The Pontifical Academy for Sciences is led by Dr Margaret Archer, who assisted Jeffrey Sachs in the drafting of a draft version of the Sustainable Development Goals. Earlier this year, after the PAS’s collaboration with pro-abortion advocates was criticised, she told a pro-life activist “I am appointed by the Pope and responsible directly to him. I’m afraid that leaves you and your cohort out in the cold.”
The Chancellor of the Pontifical Academies for Sciences and Social Sciences, Bishop Marcelo Sánchez Sorondo, also appointed by Pope Francis, has gone so far as to deny that “reproductive health” has any relationship with abortion and contraception. He said that the SDGs “don’t even mention abortion or population control. They speak of access to family planning and sexual and reproductive health and reproductive rights.”

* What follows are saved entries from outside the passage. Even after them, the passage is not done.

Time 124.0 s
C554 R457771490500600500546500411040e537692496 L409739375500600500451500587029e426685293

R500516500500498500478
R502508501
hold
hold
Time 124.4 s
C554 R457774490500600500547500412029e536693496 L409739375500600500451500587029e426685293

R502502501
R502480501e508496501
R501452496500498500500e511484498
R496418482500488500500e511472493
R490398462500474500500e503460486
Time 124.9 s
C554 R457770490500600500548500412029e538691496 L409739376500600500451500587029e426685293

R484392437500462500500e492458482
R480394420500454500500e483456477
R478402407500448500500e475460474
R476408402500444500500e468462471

However, the Holy See, the pro-life pro-family movement, and delegates to the United Nations have long known, and repeatedly demonstrated, that terms such as “family planning”, “sexual and reproductive health”, and “reproductive rights” are euphemisms for contraception, sterilisation and abortion. Archbishop Sorondo’s comments contradict the Holy See’s policy, pursued for nearly three decades, of opposing the use of these terms.
Catholics must no longer be in any doubt: the influence of the global population control movement on the Vatican is very strong indeed.

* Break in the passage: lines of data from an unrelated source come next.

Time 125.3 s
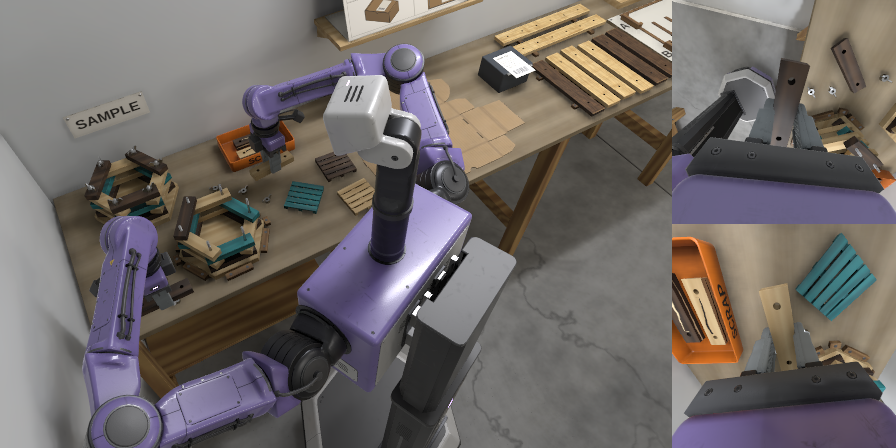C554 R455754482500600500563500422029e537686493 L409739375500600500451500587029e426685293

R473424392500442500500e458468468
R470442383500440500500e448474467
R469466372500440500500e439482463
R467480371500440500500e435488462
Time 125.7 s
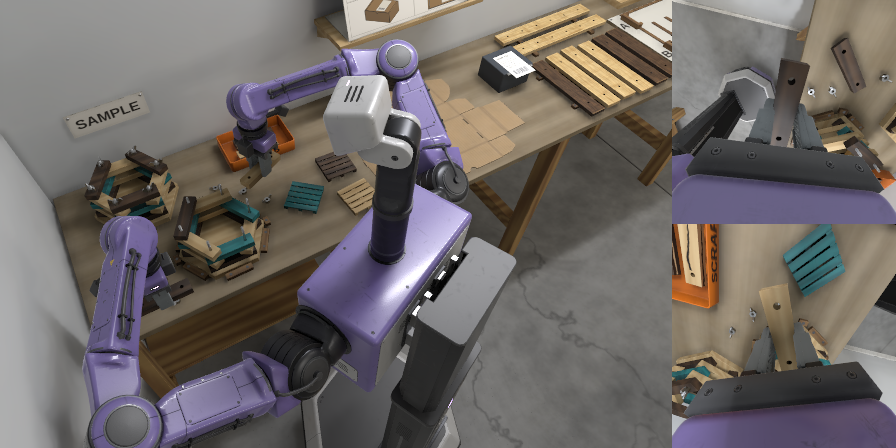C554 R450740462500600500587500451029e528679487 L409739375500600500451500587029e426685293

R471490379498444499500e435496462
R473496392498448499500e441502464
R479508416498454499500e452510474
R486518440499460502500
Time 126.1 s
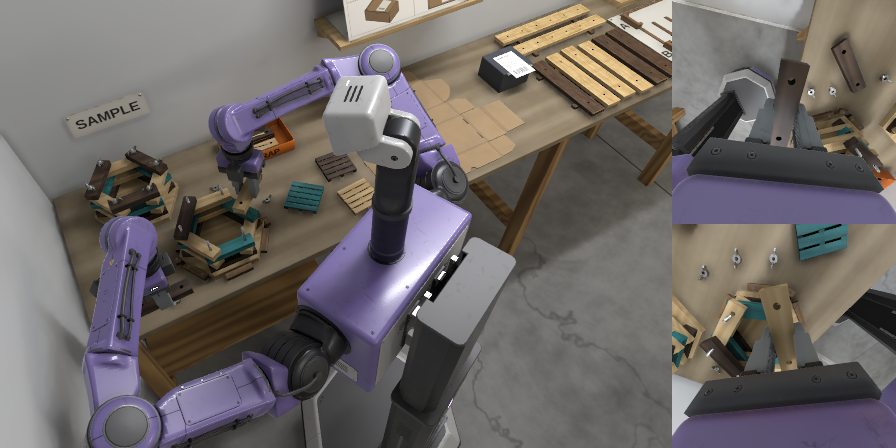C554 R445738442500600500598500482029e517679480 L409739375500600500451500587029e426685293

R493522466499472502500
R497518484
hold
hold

UPDATE (11/12/2015): Cardinal Turkson has issued a clarification in which he indicates that he should have referred to “responsible parenthood” rather than “birth control” in his remarks to the BBC that are quoted above. He also states that “the pope used the unfortunate expression of ‘breeding like rabbits'”.
Unfortunately Cardinal Turkson’s clarification leaves unanswered the question as to whether he believes, as suggested in his comments to the BBC, that the world is facing a population problem that is leading to food shortages.
The cardinal said:
“Having more mouths to feed is a challenge for us to be productive also, which is one of the key issues being treated over here, the cultivation and production of food, and its distribution.
“So yes it engages us in food security management, so we ensure that everybody is fed and all of that. The amount of population that is critical for the realisation of this is still something we need to discover, yet the Holy Father has also called for a certain amount of control of birth.”
Such comments are highly irresponsible as they give credence to the proponents of overpopulation and to the aggressive attempts of governments and international aid agencies to reduce birth rates through abortion and contraception.